3rd Chancellor of the Central University of Kentucky
- In office July 23, 1880 – July 16, 1901
- Preceded by: Rutherford Douglass

Personal details
- Born: January 29, 1832 Cumberland County, Virginia, U.S.
- Died: September 17, 1914 (aged 82) Danville, Kentucky, U.S.
- Resting place: Bellevue Cemetery
- Spouse(s): Elizabeth Irvine ​ ​(m. 1857; died 1901)​ Myra Bracken ​(m. 1904)​
- Education: Hampden–Sydney College Union Presbyterian Seminary Danville Theological Seminary

Military service
- Allegiance: Confederate States
- Branch/service: Confederate States Army
- Years of service: 1863–1865
- Rank: Chaplain

= Lindsay Hughes Blanton =

American minister and academic administrator (1832–1914)

Lindsay Hughes Blanton (January 29, 1832 – September 17, 1914) was an American Presbyterian minister and academic administrator. He was the third and final chancellor of the Central University of Kentucky in Richmond, Kentucky, from 1880 until its 1901 consolidation with Centre College. He was vice president of the combined school, then also called the "Central University of Kentucky", from 1901 to 1907.

Born in Virginia, Blanton earned a license to preach in 1857 and began as a pastor in Versailles, Kentucky. He stayed there until the outbreak of the Civil War and was appointed as a chaplain in the Confederate States Army in 1863. After the war, he moved to Paris, Kentucky, and he was the pastor at Paris Presbyterian Church for the next 18 years. In 1880, he was elected chancellor of the Central University of Kentucky in Richmond, which had been struggling with a lack of money and students for much of its six-year existence.
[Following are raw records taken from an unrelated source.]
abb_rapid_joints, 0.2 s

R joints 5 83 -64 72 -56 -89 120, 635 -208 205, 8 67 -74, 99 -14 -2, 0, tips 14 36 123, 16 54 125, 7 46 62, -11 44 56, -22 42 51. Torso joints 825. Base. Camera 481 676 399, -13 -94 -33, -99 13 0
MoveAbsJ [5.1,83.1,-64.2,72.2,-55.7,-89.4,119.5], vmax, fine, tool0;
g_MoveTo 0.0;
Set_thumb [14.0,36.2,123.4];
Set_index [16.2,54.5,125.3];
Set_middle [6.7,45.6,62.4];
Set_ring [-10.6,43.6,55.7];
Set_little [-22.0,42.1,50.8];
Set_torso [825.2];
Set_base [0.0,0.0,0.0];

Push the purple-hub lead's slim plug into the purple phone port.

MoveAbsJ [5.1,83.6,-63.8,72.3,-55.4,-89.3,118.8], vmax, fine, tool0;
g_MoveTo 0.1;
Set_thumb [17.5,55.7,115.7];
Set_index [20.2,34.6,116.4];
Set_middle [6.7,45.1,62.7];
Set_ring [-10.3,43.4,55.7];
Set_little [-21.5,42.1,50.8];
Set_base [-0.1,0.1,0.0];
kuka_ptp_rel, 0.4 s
He attempted to better the school's financial standing by securing assistance from the church, fundraising, and opening enrollment to women, though the issues still persisted. Blanton gave his approval of a planned merger with Centre College in Danville, Kentucky, in 1901, and the merger took effect that July. He retired after six years as vice president of the post-merger school and died seven years later.

==Family and early life==
Lindsay Hughes Blanton was born on January 29, 1832, (Note: This date of birth is the consensus among sources, though Smith (1886) lists July 29, 1832, and the National Cyclopædia (1907) lists January 29, 1834.) in Cumberland County, Virginia. He was the second son born to Susan (d. 1856) and Joseph Blanton (d. 1849). His father was a planter from eastern Virginia whose family had lived in the state since the early 18th century. Blanton was Scotch-Irish on his mother's side. His younger brother was Joseph P. Blanton, whom he raised following the death of both of their parents. Joseph later became president of the First District Normal School (now Truman State University) and the University of Idaho.
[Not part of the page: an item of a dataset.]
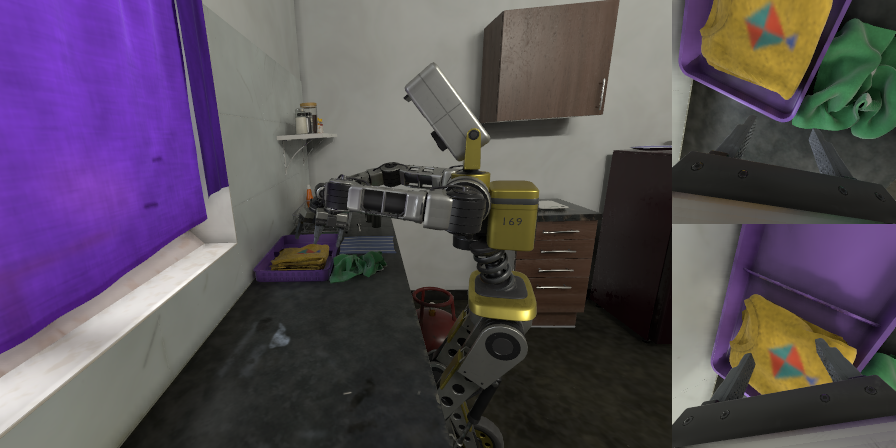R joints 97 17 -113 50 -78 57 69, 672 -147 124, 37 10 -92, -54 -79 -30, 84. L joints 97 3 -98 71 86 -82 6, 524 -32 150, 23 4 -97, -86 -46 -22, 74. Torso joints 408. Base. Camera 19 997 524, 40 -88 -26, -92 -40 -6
Lindsay graduated from Hampden–Sydney College with a Bachelor of Arts degree in June 1853. He enrolled at Union Presbyterian Seminary but transferred after one year to Danville Theological Seminary and graduated from there in 1857.

==Career==
===Minister and chaplain, 1857–1880===
Blanton received his license to preach from the Louisville Presbytery in April 1857. He began a pastorate at Versailles Presbyterian Church in Versailles, Kentucky, the same year, and he was formally ordained as a Presbyterian minister by the West Lexington Presbytery on March 26, 1858. He left the Versailles church in 1861 at the outbreak of the Civil War, since he knew that the congregation largely supported the Union while he supported the Confederacy. The same year, he moved to Salem, Virginia, and began preaching there. (Note: Some sources disagree as to when his pastorate in Salem began; most sources list 1861, but Hoffer (1938) gives an exact start date of May 12, 1862, and several additional sources report that he did not begin until the war's end in 1865.) He was made chaplain of the 44th Virginia Infantry Regiment of the Confederate States Army under the command of Simon Bolivar Buckner in 1863. In early 1864, he was transferred to the 26th Virginia Infantry Regiment under George Edgar, and he served as their chaplain until the conclusion of the war. Blanton remained pastor of the Salem church until March 19, 1868; for his final three years in Virginia, he was stated clerk to the general assembly of the Synod of Virginia.

Blanton began preaching at Paris Presbyterian Church in Paris, Kentucky, in 1868, and he was formally installed as pastor in June 1869. The church enjoyed a good reputation during his time in charge; the historian William E. Ellis noted that the church was among the "strongest 'southern' churches" in Paris, and a new church building was constructed and dedicated in his first two years there. As pastor, Blanton was paid a salary of $2,300; this increased to $2,500 in January 1875. The year prior, he was selected for a pastorate in Shelbyville, Kentucky, but he opted to remain in Paris until 1880. He was stated clerk to the Synod of Kentucky for his last six years in Paris and continued in this position each year until 1909.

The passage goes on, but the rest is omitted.